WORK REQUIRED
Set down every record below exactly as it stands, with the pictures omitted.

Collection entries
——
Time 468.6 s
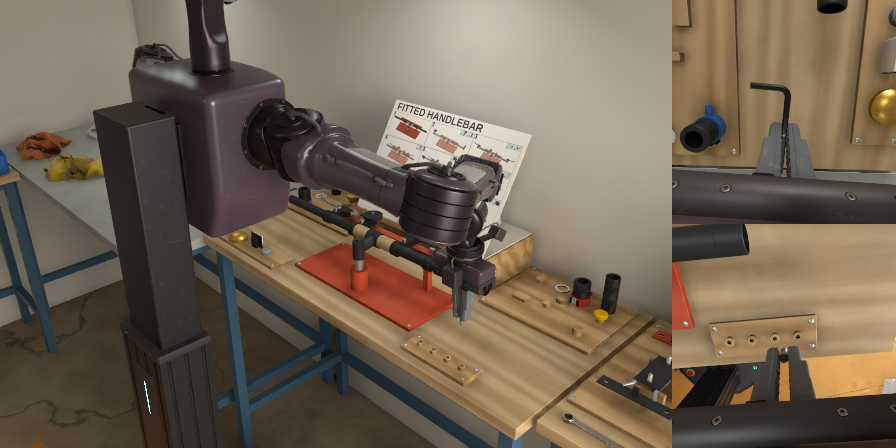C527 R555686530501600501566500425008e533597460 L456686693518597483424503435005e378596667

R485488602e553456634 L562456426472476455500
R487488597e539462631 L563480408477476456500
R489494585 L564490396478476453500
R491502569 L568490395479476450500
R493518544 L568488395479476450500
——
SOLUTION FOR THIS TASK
Time 468.6 s
C527 R555686530501600501566500425008e533597460 L456686693518597483424503435005e378596667

R485488602e553456634 L562456426472476455500
R487488597e539462631 L563480408477476456500
R489494585 L564490396478476453500
R491502569 L568490395479476450500
R493518544 L568488395479476450500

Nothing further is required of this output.